Kill Your Darlings: Michele Callaghan’s stages of poetry

During the Association of Writers & Writing Programs annual conference earlier this month, we challenged our JHU Press authors to write on the theme “Kill your darlings.” We asked: What poem, line, stanza, or piece of brilliant work have you sacrificed for the greater good? Has this piece or well-turned phrase found its way into another poem, short story, or into your subconscious to use at another time? Inspired, we turned to our own talented staff and posed the same questions. Read on to see what they had to say. And check our archives to learn how poets Peter Filkins and X. J. Kennedy responded. 

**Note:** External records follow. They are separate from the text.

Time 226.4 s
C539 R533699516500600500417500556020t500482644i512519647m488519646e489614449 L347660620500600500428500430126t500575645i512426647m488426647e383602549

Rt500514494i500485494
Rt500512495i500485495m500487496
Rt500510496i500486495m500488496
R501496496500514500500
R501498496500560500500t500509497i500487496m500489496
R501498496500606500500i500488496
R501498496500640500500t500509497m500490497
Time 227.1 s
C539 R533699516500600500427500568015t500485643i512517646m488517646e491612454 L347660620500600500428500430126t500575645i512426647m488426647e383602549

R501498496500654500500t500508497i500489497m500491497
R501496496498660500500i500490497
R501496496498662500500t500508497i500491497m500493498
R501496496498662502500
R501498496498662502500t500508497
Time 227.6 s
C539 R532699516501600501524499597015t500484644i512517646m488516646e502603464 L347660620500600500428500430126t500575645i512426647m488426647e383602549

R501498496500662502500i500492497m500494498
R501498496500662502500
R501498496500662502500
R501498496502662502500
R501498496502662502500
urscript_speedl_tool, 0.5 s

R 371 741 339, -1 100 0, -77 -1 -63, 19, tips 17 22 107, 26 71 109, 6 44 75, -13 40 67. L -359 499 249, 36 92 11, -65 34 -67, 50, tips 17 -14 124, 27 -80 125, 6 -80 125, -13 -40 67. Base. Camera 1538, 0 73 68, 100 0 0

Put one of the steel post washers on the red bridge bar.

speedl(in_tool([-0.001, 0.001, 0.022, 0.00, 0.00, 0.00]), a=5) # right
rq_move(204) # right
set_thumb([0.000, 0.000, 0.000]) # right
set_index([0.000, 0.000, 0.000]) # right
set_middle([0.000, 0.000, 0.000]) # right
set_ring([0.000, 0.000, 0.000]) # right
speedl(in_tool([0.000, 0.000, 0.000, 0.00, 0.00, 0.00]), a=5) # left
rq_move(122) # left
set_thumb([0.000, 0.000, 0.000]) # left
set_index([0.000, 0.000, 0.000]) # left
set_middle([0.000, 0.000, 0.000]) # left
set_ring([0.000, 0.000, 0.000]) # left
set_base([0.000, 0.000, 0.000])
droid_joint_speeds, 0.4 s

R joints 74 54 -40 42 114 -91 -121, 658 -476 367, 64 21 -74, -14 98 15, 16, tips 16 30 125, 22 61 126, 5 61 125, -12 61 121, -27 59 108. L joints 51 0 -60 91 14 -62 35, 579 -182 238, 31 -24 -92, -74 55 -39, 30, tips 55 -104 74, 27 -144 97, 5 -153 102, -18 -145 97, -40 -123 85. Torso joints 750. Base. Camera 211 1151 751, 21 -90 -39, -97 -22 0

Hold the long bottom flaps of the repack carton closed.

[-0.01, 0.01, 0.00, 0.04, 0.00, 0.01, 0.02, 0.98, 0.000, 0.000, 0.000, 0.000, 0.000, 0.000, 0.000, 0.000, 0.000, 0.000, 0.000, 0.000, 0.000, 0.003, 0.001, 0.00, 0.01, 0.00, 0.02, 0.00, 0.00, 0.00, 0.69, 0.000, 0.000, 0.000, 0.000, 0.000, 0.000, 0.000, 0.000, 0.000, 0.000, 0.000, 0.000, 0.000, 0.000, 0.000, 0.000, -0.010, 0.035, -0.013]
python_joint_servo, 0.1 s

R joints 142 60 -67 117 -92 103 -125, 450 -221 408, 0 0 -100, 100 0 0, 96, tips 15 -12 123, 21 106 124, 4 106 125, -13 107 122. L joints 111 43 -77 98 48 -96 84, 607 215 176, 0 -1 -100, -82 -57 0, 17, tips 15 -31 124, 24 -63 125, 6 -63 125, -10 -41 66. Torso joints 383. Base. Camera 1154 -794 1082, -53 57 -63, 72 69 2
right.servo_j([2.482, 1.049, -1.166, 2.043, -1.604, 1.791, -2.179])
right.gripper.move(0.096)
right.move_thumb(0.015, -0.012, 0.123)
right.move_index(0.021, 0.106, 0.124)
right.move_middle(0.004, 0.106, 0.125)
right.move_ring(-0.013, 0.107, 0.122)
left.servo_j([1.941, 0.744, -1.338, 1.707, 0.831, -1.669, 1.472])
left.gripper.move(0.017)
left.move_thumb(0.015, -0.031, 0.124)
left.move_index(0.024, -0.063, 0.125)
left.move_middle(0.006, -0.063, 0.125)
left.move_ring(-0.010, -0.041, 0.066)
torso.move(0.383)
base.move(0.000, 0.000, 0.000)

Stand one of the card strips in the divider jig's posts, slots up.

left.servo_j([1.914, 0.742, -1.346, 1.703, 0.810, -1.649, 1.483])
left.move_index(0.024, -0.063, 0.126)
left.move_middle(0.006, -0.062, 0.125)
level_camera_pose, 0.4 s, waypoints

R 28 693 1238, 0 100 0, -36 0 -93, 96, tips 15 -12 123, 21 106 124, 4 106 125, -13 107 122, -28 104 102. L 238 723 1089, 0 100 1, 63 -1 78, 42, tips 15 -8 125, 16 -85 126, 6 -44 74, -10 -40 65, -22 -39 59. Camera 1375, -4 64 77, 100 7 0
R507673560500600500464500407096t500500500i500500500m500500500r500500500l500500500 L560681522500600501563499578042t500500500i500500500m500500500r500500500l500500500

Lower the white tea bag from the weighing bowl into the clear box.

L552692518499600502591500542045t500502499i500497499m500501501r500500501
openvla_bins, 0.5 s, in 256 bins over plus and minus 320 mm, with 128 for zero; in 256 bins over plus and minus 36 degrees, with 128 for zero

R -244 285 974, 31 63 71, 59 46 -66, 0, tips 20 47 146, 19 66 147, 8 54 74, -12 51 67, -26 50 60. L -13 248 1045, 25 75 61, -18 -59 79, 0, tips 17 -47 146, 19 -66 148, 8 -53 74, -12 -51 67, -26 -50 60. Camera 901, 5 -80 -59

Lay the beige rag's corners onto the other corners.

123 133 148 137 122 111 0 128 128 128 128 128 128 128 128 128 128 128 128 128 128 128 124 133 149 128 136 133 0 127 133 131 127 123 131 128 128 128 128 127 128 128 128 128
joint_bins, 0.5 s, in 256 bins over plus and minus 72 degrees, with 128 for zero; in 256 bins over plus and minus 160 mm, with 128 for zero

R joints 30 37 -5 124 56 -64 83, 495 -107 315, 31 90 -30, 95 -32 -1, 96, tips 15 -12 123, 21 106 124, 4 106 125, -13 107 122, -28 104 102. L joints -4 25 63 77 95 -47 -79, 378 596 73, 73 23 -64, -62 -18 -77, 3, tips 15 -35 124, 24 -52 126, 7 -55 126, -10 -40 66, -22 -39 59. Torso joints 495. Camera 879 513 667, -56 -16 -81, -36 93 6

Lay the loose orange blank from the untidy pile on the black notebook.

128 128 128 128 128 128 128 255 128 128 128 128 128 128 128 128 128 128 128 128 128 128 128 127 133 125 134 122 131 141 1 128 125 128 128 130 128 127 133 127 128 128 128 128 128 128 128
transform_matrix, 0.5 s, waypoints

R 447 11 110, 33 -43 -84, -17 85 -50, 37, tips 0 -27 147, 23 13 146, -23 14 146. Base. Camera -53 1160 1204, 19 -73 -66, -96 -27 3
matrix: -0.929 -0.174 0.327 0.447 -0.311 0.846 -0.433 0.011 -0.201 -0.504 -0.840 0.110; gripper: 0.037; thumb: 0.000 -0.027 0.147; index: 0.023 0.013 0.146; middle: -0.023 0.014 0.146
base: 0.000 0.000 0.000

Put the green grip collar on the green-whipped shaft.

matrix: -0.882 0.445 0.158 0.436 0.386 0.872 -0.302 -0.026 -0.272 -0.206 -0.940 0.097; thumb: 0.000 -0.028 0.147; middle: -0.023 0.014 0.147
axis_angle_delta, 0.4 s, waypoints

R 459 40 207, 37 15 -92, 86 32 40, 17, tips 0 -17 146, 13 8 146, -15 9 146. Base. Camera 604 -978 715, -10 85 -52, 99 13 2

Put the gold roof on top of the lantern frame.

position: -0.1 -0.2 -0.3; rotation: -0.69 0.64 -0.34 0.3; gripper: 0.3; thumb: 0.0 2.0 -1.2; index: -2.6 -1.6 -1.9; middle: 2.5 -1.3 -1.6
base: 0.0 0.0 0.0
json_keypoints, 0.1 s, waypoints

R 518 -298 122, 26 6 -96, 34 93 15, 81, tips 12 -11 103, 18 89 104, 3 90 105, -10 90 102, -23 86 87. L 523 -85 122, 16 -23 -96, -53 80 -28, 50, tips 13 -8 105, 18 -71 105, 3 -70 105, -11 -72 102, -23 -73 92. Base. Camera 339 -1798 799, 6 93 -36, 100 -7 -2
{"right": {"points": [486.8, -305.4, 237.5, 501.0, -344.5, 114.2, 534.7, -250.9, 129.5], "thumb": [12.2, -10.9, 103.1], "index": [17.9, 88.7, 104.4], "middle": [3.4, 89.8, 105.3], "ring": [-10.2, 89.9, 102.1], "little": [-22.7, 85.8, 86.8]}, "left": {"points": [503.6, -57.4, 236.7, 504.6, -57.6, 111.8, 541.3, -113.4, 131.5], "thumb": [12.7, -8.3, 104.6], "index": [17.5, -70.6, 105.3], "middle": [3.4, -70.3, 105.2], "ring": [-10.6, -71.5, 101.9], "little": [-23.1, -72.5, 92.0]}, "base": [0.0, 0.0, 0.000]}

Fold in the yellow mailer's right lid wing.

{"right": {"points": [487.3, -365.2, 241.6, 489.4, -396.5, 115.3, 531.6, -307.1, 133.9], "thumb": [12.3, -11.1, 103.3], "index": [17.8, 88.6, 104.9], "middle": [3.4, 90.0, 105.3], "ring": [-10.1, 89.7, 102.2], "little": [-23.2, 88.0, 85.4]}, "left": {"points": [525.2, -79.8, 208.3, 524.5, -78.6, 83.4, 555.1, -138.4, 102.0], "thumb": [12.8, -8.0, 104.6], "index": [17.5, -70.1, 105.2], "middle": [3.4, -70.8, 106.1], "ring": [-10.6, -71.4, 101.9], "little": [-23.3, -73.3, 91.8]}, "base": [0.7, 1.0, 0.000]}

By Michele Callaghan, manuscript editor

In response to this call for “darlings”—lines of poetry that we loved but had to let languish or even kill because we could not find a home for them—I went through decades of poetry ideas. Some have stood the test of time. Others—scribbled on old papers, envelopes, and notebooks of all sizes and typed on onion skin—are better left to the ages. I realized that my poetry has gone through stages, including the teen-heart-on-a-sleeve phase, the faux-e.e.-cummings phase, and the beginning-of-finding-my-voice-in-the-classics phase.

Here are two “darlings.” If you can finish them, let me know!

From my classics phase (which I annotated with “first verse good but what the hell am I trying to say?”):

O, glib Odysseus
weaver of words
wearer of disguises
Talk is a tool to mask your face.

The second, a few lines after I lost a baby on April Fools’ Day:

O cruelest of jokes on the cruelest of days
Twice the first has fooled me
Twice it has taken from me.

Although I never finished the poem, the story has a happy ending. Within a year of penning these lines, I gave birth to my daughter, Emily, who is a darn good poet in her own right.